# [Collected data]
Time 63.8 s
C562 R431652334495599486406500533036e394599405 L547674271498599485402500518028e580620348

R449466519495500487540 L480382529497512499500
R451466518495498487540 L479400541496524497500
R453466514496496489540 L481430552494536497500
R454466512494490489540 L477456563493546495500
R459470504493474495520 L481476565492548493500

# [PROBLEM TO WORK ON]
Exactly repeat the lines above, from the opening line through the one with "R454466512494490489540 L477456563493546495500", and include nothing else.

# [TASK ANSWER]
Time 63.8 s
C562 R431652334495599486406500533036e394599405 L547674271498599485402500518028e580620348

R449466519495500487540 L480382529497512499500
R451466518495498487540 L479400541496524497500
R453466514496496489540 L481430552494536497500
R454466512494490489540 L477456563493546495500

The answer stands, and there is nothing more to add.